Is there any way I can get a complete list of the pages that Google has in its index for my domain?

Details

I normally wouldn't post actual links for my site, but here's a good example: our Device Database (list of devices and related content that the tools we sell support) has over 2200 devices published:

(index at http://www.keil.com/dd/

However, the Google query site:www.keil.com/dd/chip site:keil.com/dd returns only 1,620 results.

Each of the device pages also links to example code, PDFs, and other assets that are also supposed to be indexed, and were until very recently.

This isn't a huge difference. My discussion forum, however, has around 16,627 threads, each with their own pseudo-static page that is updated whenever anyone posts a new thread or a response. The site: query for http://www.keil.com/forum/docs returns only around 5,000 pages.

There are numerous other areas on this site (it's huge, and has been incrementally developed over the past 15 years) that are suffering from the same effect. On April 1st, I was seeing the 86k number from the site: query, where it has been for the past several years (+- based on forum activity). By April 4th, it was in its current state.

Our SEO expert left awhile back. Help.

+2  A: 

Use the Webmaster Tools to list links, report errors, choose which query string parameters are/aren't safe to ignore, and add a sitemap if necessary.

(Did you really have 86,400 real pages of actual unique content?)

bobince
Yes, there are over 90k pages of unique content. Obviously many of those are published from a database (discussion forum threads, documents related to devices we support, etc.) I'm only seeing around 180 crawl errors on the webmaster tools site, all related to links that aren't supposed to be crawled according to my robots.txt. This file hasn't changed in a year. I'll work on resolving those.
David Lively
Yeah, check the parameter settings then, it may have decided that something important is ignorable noise. eg., say, a `page=n` parameter for paging comments, if every comments page inside a thread has a large section of duplicated content and the title is largely the same.
bobince
Hmmm... I wonder if creating a dynamic sitemap.xml that listed all of the forum threads would get around the paging problem. I'll give it a shot. I've accepted your answer, but obviously this will be an on-going issue for quite awhile. Thanks for the starting points.
David Lively
Well if it's a problem with a page parameter being ignored—and that's only a total guess—you can tackle it with the ‘Parameter’ settings in the Webmaster Tools. Sitemaps do generally help too, though they may not be so practical for 90K pages' worth.
bobince
+3  A: 

There are three elements involved in a change like that:

  1. You need to make sure that you have minimal duplication through URLs if you want to have a somewhat correct count to work with. See http://googlewebmastercentral.blogspot.com/2009/10/reunifying-duplicate-content-on-your.html for some ideas on that.

  2. The site:-query count is a very, very rough approximation that is not worth tracking.

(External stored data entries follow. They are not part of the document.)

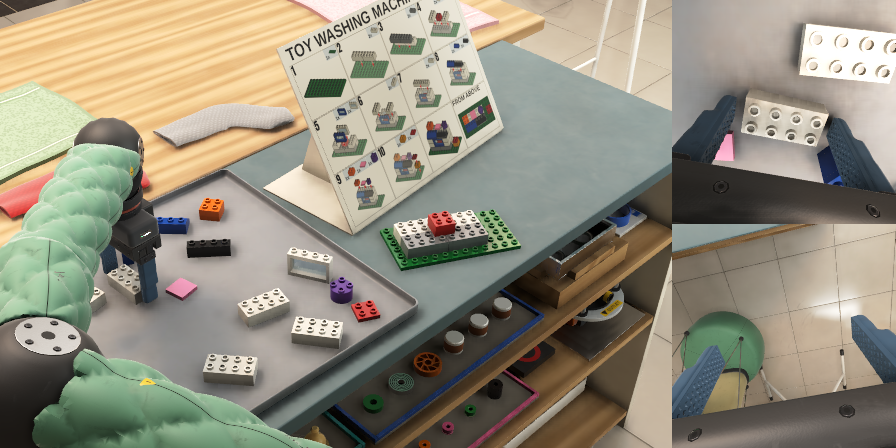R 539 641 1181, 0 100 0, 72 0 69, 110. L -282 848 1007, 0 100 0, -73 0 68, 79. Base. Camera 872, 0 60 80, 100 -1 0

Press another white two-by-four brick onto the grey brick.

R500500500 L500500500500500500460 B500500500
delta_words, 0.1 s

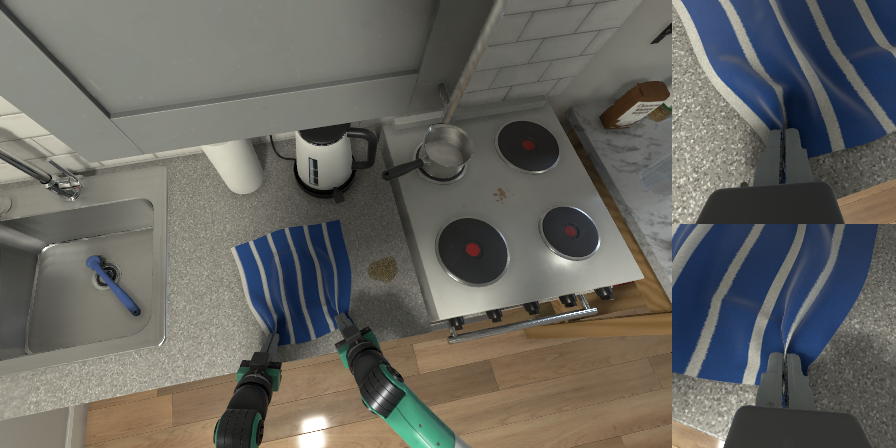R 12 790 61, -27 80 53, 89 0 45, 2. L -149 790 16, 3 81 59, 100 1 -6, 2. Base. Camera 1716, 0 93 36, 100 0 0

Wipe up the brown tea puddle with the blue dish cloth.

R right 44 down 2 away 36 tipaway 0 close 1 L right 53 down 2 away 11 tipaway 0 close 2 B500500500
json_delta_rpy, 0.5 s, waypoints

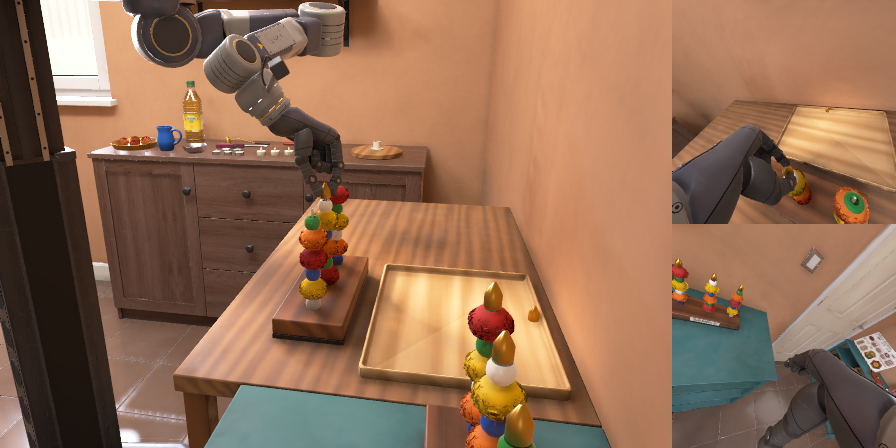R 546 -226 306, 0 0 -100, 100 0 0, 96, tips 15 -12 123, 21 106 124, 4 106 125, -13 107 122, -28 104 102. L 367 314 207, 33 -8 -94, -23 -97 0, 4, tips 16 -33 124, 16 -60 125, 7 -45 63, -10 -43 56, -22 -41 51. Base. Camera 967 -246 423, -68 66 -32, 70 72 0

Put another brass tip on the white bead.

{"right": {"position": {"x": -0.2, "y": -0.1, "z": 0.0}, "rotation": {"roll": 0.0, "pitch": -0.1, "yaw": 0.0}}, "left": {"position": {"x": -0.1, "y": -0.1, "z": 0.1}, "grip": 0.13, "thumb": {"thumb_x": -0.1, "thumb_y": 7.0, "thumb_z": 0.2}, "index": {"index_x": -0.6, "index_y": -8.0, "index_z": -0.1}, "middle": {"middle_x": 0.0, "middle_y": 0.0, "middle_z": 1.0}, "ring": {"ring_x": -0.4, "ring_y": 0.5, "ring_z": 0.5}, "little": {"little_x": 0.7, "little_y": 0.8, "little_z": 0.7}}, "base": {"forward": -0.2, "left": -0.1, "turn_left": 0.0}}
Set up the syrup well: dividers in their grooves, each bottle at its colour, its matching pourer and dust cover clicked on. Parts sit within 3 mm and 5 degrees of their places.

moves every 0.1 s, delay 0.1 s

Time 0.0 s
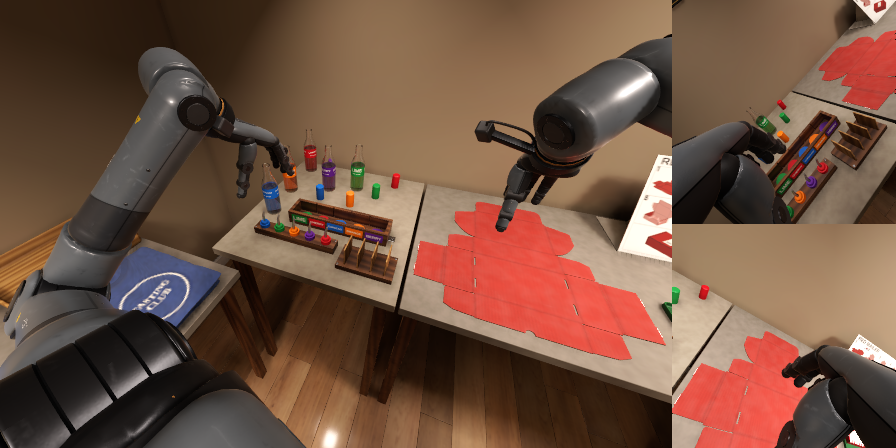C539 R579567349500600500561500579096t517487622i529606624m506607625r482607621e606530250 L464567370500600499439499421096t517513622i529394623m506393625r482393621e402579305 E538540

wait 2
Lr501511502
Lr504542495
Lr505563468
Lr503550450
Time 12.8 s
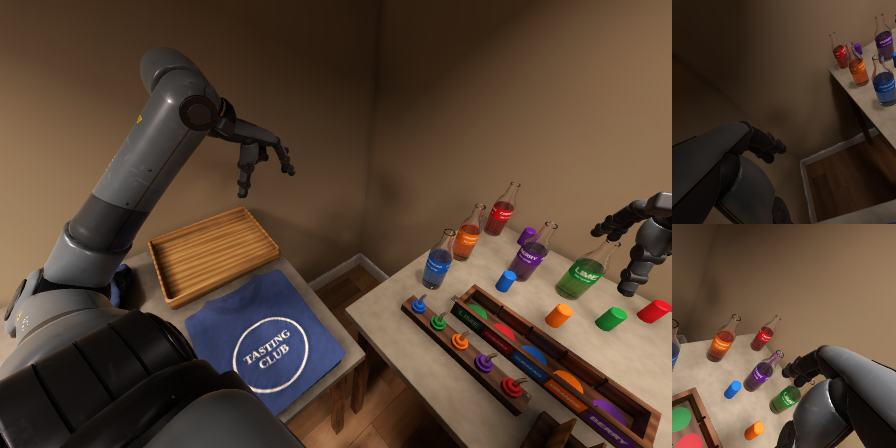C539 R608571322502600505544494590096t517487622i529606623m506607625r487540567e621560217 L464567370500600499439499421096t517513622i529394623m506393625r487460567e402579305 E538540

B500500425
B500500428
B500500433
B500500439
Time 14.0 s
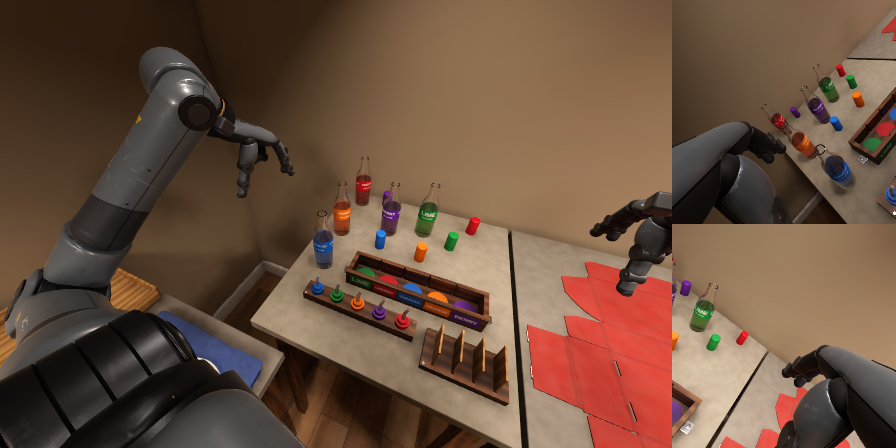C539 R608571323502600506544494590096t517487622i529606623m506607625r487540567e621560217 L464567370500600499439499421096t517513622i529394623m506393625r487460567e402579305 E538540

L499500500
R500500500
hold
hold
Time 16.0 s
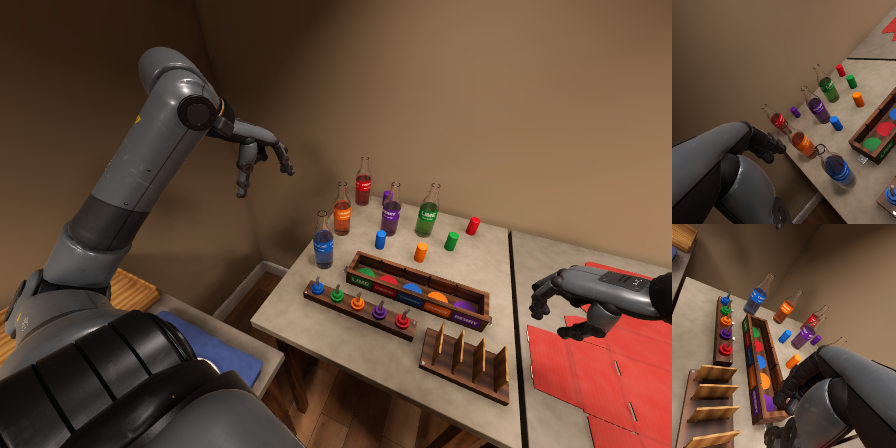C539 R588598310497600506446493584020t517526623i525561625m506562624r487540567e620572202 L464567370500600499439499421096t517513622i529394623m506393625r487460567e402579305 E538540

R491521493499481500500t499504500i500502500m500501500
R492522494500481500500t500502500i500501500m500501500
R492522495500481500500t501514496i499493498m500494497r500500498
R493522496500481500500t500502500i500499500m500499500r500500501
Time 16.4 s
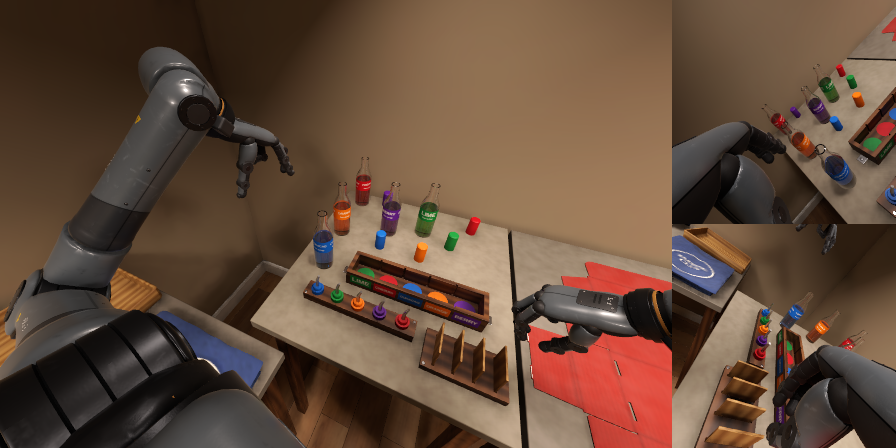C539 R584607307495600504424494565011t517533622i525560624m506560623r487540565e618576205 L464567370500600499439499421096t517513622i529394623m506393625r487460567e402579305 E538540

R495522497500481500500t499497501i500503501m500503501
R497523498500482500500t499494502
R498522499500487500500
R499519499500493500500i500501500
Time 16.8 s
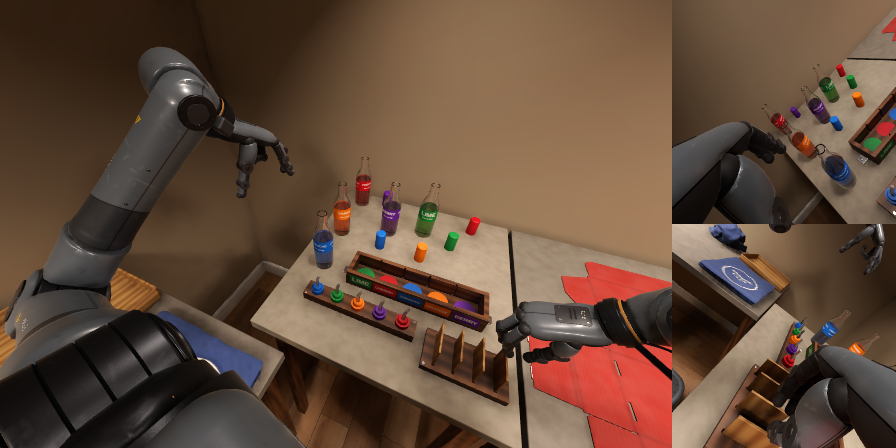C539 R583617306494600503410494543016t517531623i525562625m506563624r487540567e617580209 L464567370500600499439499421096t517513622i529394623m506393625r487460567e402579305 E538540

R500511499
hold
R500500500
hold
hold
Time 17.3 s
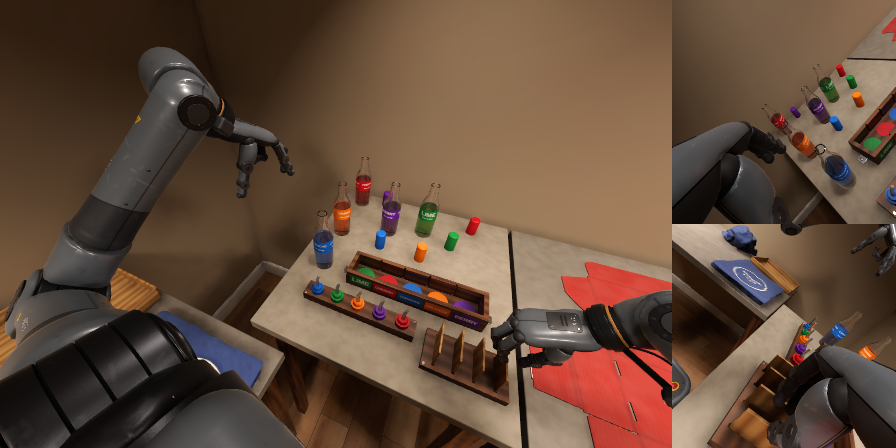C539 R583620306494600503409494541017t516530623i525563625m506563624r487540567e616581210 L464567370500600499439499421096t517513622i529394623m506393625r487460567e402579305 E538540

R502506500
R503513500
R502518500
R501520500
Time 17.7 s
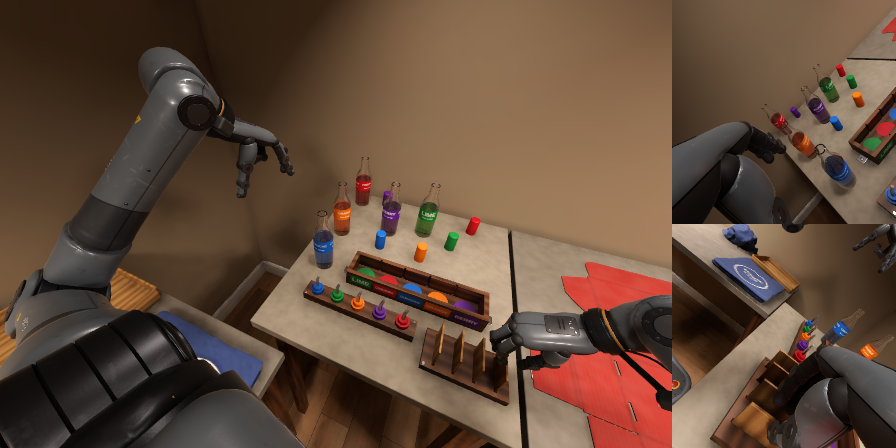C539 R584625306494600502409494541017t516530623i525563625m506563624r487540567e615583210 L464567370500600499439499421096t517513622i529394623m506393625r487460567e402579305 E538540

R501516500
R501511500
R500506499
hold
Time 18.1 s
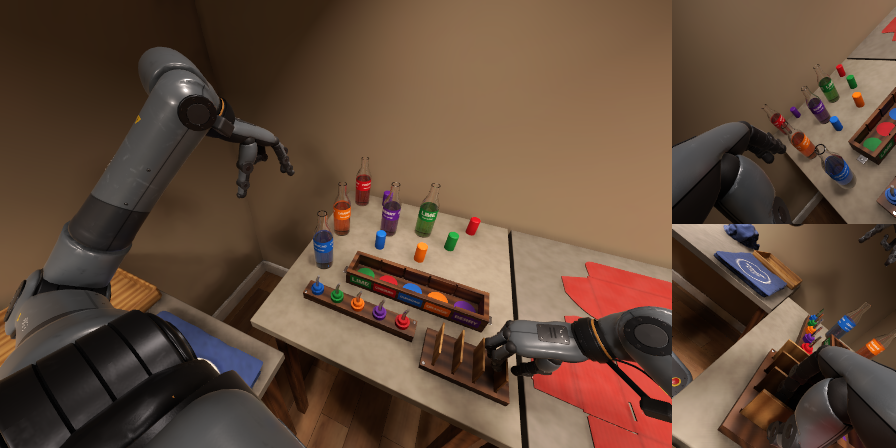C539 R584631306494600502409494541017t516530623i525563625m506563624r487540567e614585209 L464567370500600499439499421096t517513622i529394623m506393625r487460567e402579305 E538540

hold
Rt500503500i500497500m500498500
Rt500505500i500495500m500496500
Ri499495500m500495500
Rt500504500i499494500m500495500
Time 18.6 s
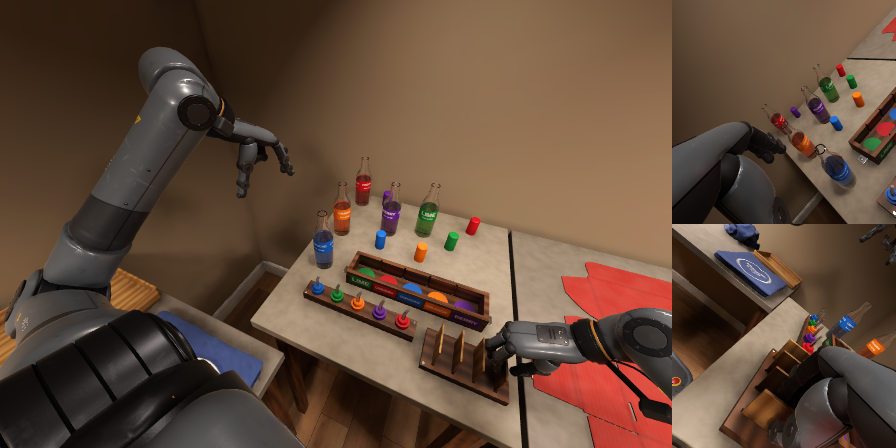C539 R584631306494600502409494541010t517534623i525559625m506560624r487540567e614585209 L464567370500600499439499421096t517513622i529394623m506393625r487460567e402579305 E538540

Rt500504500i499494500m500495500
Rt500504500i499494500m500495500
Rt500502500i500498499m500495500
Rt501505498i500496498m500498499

  3. Instead of the site:-query, submit Sitemap files with all of your preferred URLs. For those URLs, you will see the indexed URL count in Webmaster Tools (it will only count if the listed URL is indexed exactly like you have included it, so working on fixing duplication through irrelevant URLs is vital).

If you want to know more about which URLs are actually indexed, I'd create separate Sitemap files for logical parts of your site and check the indexed URL count there. It might be that the non-indexed URLs are not so important (eg detail pages might not matter so much if a higher-level page is indexed).

John Mueller
+1. My understanding, though, is that the sitemap isn't really used much as opposed to crawling? Also, I understand that site:... is a rough approx, but an order of magnitude difference is pretty signficant.
David Lively
The Sitemap is used for discovering new URLs but also for determining the canonical URLs (when we have multiple URLs that lead to the same content), so it's a good way to determine how many of the preferred URLs are actually indexed. The site:-query can differ by a large amount, it's not meant to be conclusive; it's optimized for speed, not accuracy.
John Mueller